そんな噂が、もう珍しくもなくなっていた。
「全部退治されたって話も聞いたぞ」
「いや、従わせてるらしい」
「どっちにしても、普通じゃねぇ」
冒険者の仕事は、危険があるから成り立つ。
危険が消えれば、役目も消える。
「……もう、ここじゃ稼げねえな」
誰も反論しなかった。
――――――
一方で。
街道沿いの簡易宿。
商人たちの間では、まったく違う熱が広がっていた。
「三日だ」
酒杯を置きながら、行商人が言う。
「ここからリュシュートまで、三日で着いた」
「護衛は?」
「いらなかった」
どよめきが起きる。
「魔物は?」
「見かけた、遠目にな。けど、近づいてこなかったな」
道は整備され、見通しもいい。
休憩所には簡易の見張りが立ち、
通行税は破格で、余計な請求もない。
「……冗談みたいな話だ」
別の商人が、半ば呆然と呟く。
「運送費が護衛費も含めると半分以下だぞ」
「時間も短い」
「損する要素が見当たらない」
「それが全部、ルミナス王国の管理だって?」
「ああ」
誰かが、声を潜めた。
「しかもな……」
「ルミナスとリュシュートを繋ぐために作られた道だそうだが、
途中の関係ない街から通ろうとする俺らみたいな連中に対しては、
脅しも圧力もなかった」
「ただ“使っていい”ってだけだ」
沈黙が落ちる。
商人にとって、
“安全で、安くて、早い”道ほど魅力的なものはない。
「……だが、ここまでやって、あそこが黙ってるはずないよな」
誰かがそう言った。
「あぁ確実に動くだろうよ」
――――――
数日後。
大陸中央、商業国家ハルディア王国。
その中心部に本拠を構える、巨大な商会。
グラント商会。
利益のためなら、合法も非合法も問わない。
潰せるなら潰し、取り込めるなら取り込む。
それが、この商会の流儀だった。
「ルミナス王国か……」
応接室で、男が書類をめくる。
「道を完成させ、魔物を制圧し、
今度は流通網まで牛耳ろうとしている?」
「ええ。
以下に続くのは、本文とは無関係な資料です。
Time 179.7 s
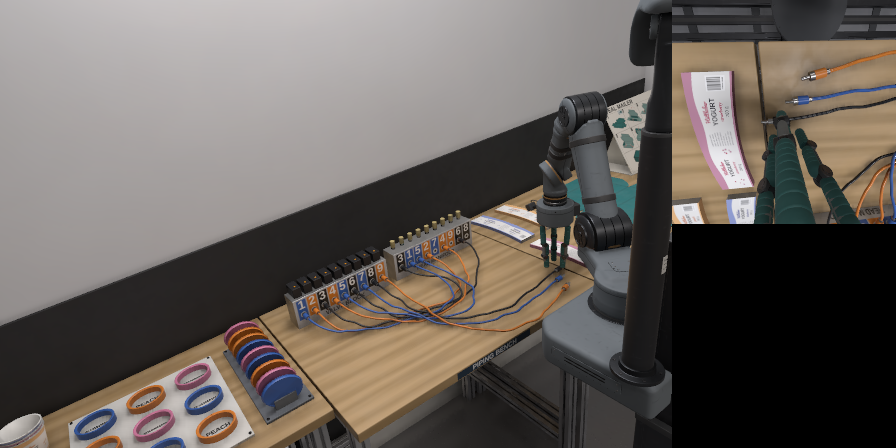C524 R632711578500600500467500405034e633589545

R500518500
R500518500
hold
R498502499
すでに商人が集まり始めています」
報告役が淡々と答える。
「採算は?」
「……非常に良いかと」
男は、にやりと笑った。
「儲かる匂いがするな」
「ですが……相手は、かなりの力を持っています」
「力?」
肩をすくめる。
「力があるからこそ、商売になる」
グラント商会は、常にそうだった。
「視察団を出せ」
「条件次第では、独占も狙う」
「もし、拒まれた場合は?」
男は、しばらく考えるふりをしてから言った。
「その時は――」
「別の“手段”を考えるだけだ」
穏やかな口調だった。
だが、その目は、冷えている。
世界は、確実に動き始めていた。
噂は、剣より早く広がる。
そして、金は――
噂よりも、ずっと容赦がない。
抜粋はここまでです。